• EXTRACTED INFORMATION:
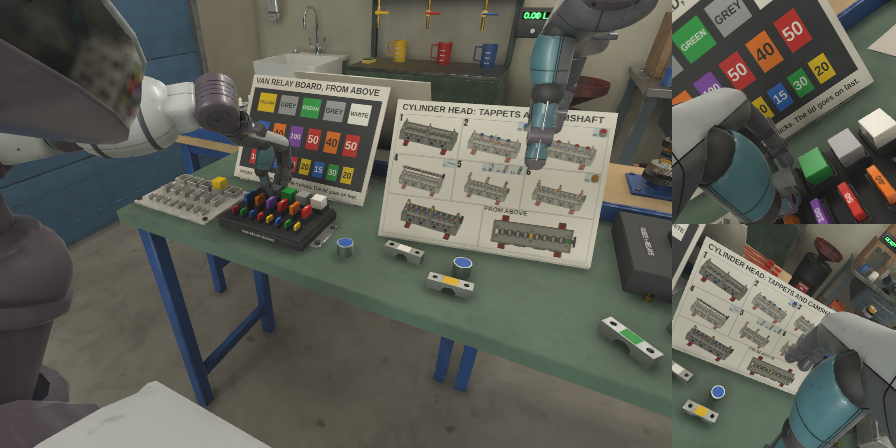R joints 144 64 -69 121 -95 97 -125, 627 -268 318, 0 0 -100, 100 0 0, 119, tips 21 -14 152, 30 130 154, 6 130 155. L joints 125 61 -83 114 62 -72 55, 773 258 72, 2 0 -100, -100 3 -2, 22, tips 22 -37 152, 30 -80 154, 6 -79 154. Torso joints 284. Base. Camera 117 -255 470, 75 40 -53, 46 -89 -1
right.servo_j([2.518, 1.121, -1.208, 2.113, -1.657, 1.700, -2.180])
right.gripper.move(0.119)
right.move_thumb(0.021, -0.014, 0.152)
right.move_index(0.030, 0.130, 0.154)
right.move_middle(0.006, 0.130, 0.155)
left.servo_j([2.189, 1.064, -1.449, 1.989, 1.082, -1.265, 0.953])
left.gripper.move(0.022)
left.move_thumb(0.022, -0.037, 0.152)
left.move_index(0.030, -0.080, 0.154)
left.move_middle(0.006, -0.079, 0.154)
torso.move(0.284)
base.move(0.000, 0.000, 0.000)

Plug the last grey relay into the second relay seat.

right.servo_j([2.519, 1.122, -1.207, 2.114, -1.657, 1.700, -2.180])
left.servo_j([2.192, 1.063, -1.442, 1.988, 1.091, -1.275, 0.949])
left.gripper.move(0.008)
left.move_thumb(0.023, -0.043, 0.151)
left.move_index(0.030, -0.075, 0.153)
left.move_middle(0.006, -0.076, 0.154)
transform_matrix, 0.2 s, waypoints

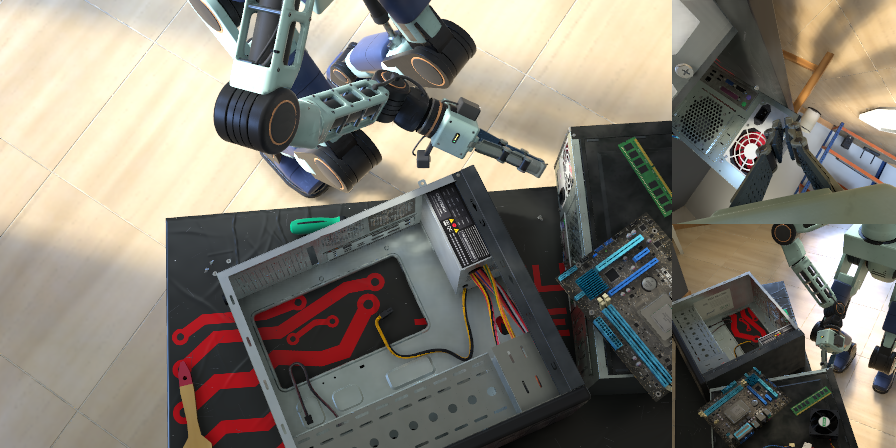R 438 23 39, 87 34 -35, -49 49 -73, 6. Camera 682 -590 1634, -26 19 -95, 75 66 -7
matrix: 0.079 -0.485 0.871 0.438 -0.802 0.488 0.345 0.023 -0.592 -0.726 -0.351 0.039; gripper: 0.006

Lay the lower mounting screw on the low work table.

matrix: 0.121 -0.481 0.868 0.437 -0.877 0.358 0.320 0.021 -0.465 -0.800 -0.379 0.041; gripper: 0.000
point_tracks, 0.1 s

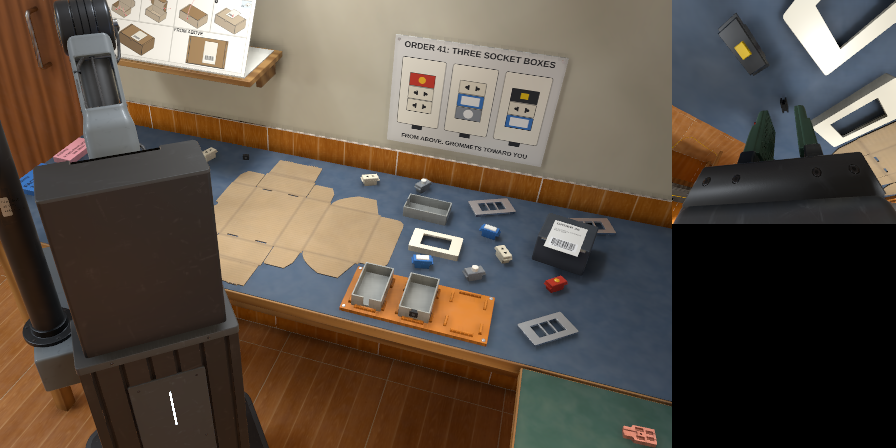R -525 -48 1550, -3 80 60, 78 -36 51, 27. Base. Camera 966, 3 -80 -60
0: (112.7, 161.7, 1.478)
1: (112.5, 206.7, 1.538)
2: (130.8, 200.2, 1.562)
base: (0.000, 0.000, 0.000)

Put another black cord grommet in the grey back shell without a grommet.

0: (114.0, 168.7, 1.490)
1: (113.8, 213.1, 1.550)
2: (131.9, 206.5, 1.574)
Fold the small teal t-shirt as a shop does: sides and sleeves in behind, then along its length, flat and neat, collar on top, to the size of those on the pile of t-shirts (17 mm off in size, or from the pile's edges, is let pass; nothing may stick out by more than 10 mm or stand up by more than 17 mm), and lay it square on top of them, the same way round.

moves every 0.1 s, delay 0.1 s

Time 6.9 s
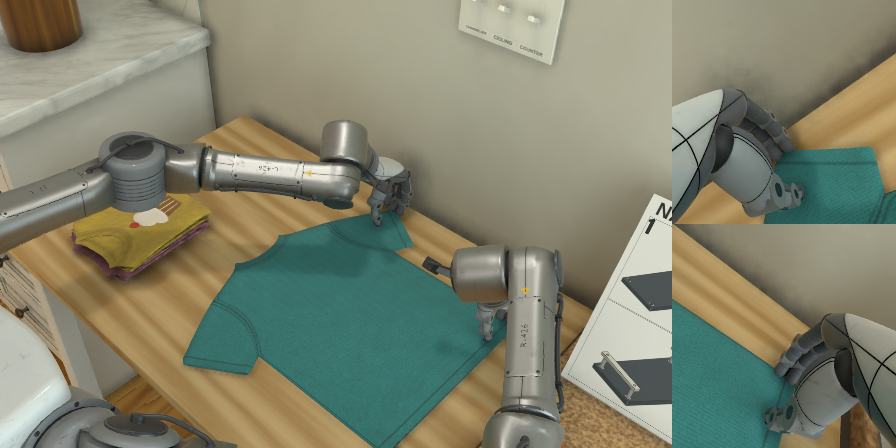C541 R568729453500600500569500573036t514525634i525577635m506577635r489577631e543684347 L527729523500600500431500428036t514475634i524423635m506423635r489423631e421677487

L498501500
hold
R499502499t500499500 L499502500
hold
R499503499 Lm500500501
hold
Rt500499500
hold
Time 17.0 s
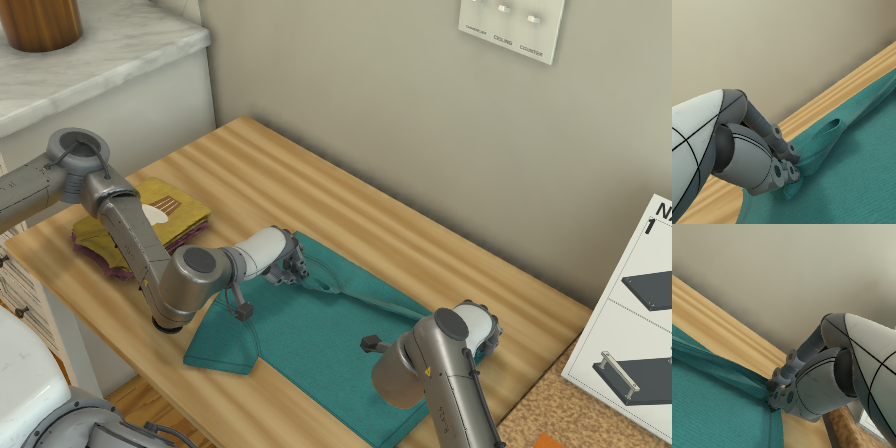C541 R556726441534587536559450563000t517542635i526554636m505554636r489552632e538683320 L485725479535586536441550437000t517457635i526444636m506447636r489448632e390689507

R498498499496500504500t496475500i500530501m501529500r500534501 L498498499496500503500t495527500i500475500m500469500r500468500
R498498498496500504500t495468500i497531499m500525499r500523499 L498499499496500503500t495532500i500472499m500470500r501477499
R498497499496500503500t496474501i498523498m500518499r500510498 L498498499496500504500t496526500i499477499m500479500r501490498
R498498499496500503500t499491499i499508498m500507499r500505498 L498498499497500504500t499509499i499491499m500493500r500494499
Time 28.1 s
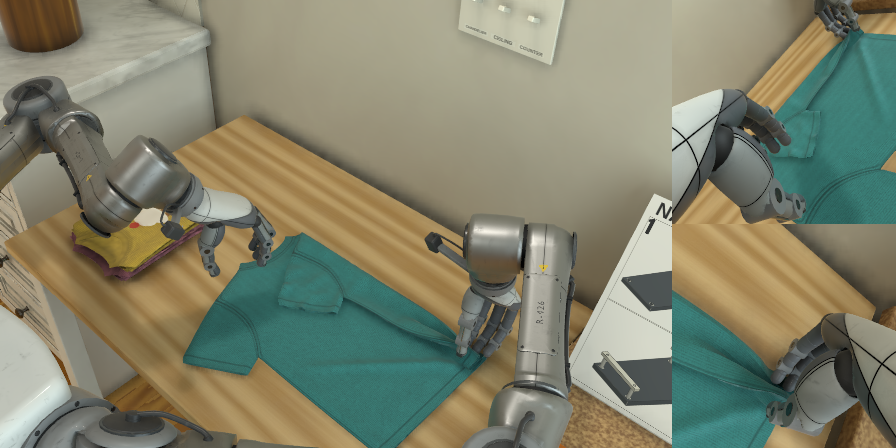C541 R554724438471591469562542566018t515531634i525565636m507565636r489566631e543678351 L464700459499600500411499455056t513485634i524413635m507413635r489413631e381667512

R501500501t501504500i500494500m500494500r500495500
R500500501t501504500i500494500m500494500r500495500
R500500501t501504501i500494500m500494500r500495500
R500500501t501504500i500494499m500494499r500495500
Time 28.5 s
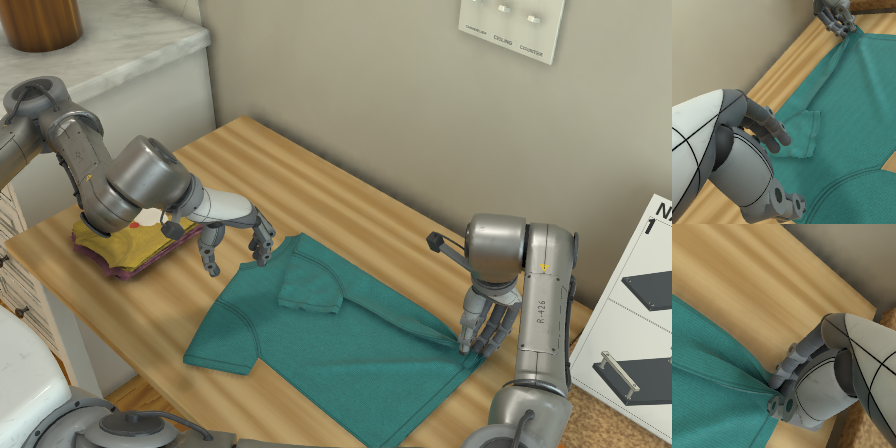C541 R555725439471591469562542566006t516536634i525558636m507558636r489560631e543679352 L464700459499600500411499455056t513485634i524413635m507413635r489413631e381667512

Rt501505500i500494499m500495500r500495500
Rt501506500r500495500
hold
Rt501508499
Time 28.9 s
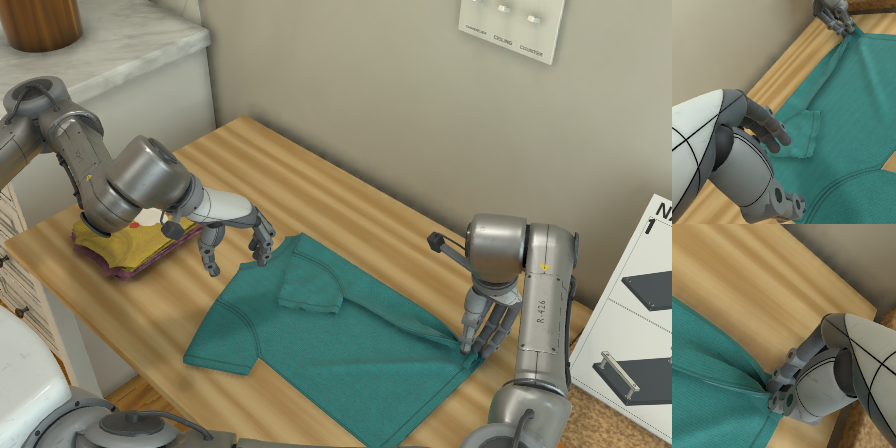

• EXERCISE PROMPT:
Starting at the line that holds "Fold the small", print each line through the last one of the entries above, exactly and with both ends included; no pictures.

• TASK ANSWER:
Fold the small teal t-shirt as a shop does: sides and sleeves in behind, then along its length, flat and neat, collar on top, to the size of those on the pile of t-shirts (17 mm off in size, or from the pile's edges, is let pass; nothing may stick out by more than 10 mm or stand up by more than 17 mm), and lay it square on top of them, the same way round.

moves every 0.1 s, delay 0.1 s

Time 6.9 s
C541 R568729453500600500569500573036t514525634i525577635m506577635r489577631e543684347 L527729523500600500431500428036t514475634i524423635m506423635r489423631e421677487

L498501500
hold
R499502499t500499500 L499502500
hold
R499503499 Lm500500501
hold
Rt500499500
hold
Time 17.0 s
C541 R556726441534587536559450563000t517542635i526554636m505554636r489552632e538683320 L485725479535586536441550437000t517457635i526444636m506447636r489448632e390689507

R498498499496500504500t496475500i500530501m501529500r500534501 L498498499496500503500t495527500i500475500m500469500r500468500
R498498498496500504500t495468500i497531499m500525499r500523499 L498499499496500503500t495532500i500472499m500470500r501477499
R498497499496500503500t496474501i498523498m500518499r500510498 L498498499496500504500t496526500i499477499m500479500r501490498
R498498499496500503500t499491499i499508498m500507499r500505498 L498498499497500504500t499509499i499491499m500493500r500494499
Time 28.1 s
C541 R554724438471591469562542566018t515531634i525565636m507565636r489566631e543678351 L464700459499600500411499455056t513485634i524413635m507413635r489413631e381667512

R501500501t501504500i500494500m500494500r500495500
R500500501t501504500i500494500m500494500r500495500
R500500501t501504501i500494500m500494500r500495500
R500500501t501504500i500494499m500494499r500495500
Time 28.5 s
C541 R555725439471591469562542566006t516536634i525558636m507558636r489560631e543679352 L464700459499600500411499455056t513485634i524413635m507413635r489413631e381667512

Rt501505500i500494499m500495500r500495500
Rt501506500r500495500
hold
Rt501508499
Time 28.9 s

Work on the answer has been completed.